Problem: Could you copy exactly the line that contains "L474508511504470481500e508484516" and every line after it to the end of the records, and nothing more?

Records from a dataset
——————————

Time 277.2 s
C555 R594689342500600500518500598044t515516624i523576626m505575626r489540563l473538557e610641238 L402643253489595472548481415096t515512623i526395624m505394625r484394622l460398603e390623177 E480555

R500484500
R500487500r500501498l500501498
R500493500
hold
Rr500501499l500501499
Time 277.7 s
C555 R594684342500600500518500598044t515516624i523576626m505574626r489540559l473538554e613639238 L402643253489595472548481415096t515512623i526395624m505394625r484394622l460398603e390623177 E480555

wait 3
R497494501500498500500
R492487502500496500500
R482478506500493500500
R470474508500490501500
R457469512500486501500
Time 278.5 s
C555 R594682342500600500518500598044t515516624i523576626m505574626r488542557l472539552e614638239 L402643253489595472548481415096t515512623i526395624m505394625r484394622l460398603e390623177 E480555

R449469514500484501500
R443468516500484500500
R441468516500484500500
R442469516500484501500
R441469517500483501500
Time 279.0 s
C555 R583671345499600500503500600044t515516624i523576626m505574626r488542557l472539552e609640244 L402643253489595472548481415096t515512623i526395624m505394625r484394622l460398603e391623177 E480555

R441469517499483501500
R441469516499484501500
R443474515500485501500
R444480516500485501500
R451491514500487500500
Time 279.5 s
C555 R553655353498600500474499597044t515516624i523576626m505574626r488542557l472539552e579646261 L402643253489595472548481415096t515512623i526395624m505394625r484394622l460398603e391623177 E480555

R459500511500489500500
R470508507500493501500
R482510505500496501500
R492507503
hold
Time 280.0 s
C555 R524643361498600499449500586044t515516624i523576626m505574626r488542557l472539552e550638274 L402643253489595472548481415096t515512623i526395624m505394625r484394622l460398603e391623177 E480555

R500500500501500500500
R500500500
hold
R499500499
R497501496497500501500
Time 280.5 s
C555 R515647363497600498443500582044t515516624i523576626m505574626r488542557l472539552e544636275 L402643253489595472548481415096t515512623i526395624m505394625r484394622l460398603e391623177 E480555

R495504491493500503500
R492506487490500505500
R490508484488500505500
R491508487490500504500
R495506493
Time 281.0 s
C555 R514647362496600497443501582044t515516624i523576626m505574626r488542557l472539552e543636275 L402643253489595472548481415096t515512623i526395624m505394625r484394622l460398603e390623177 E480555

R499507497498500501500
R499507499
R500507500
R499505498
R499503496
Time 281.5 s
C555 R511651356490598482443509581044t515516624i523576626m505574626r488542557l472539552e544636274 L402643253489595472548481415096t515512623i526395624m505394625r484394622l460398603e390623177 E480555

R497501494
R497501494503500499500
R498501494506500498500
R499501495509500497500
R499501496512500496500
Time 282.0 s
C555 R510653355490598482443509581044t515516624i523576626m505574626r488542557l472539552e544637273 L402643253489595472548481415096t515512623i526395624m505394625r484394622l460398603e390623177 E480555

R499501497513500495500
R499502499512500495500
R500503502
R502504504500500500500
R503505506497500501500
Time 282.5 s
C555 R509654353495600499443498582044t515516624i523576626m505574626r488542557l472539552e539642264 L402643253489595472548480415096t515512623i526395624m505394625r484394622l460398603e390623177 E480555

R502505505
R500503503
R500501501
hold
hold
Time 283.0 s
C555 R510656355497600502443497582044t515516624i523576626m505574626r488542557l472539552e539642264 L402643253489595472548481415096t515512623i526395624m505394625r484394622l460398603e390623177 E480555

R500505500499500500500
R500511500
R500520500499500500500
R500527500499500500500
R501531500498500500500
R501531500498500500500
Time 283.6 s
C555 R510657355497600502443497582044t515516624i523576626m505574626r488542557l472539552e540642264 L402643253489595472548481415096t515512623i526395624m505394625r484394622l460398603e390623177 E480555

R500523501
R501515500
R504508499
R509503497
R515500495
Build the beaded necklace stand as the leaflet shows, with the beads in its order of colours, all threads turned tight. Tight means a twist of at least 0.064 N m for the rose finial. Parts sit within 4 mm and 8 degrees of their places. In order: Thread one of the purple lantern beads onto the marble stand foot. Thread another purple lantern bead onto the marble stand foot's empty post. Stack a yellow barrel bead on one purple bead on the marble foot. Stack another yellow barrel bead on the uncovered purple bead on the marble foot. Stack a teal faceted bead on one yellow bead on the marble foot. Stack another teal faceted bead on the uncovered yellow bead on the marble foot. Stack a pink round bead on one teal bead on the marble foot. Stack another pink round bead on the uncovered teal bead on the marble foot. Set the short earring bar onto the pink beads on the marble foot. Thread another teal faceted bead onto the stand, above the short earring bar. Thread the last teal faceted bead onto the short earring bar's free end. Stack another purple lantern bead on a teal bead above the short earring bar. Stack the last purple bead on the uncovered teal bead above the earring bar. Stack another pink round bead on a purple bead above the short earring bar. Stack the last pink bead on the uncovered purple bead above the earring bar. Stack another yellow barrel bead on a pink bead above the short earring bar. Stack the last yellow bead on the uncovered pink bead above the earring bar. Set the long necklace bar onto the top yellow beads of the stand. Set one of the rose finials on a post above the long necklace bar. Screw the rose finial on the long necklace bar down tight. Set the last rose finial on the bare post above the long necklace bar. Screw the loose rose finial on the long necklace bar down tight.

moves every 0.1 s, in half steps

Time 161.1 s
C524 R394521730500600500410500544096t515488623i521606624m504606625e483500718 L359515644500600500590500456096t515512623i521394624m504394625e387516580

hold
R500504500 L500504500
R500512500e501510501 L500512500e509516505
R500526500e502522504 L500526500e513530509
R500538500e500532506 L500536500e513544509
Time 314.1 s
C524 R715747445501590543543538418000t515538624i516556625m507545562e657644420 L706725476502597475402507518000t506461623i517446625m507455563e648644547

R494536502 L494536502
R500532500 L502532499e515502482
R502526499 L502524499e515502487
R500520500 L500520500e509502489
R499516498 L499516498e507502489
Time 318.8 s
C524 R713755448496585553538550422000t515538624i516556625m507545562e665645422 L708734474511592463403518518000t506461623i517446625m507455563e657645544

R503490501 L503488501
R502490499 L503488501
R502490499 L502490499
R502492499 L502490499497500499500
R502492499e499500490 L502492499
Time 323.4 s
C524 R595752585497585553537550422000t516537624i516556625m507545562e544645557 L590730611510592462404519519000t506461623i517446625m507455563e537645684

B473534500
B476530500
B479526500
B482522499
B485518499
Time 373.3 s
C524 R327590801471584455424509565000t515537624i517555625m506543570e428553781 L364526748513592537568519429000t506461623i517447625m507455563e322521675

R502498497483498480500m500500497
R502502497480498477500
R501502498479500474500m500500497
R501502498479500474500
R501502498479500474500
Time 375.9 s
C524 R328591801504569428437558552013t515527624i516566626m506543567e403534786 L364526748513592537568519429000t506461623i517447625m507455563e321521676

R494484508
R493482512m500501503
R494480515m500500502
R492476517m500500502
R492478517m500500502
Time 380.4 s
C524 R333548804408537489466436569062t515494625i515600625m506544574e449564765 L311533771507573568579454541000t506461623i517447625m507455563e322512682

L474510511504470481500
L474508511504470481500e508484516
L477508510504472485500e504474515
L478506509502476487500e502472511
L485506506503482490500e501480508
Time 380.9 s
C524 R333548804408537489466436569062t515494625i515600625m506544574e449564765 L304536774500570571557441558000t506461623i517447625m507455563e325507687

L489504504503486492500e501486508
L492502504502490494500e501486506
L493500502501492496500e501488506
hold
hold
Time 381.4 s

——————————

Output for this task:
L474508511504470481500e508484516
L477508510504472485500e504474515
L478506509502476487500e502472511
L485506506503482490500e501480508
Time 380.9 s
C524 R333548804408537489466436569062t515494625i515600625m506544574e449564765 L304536774500570571557441558000t506461623i517447625m507455563e325507687

L489504504503486492500e501486508
L492502504502490494500e501486506
L493500502501492496500e501488506
hold
hold
Time 381.4 s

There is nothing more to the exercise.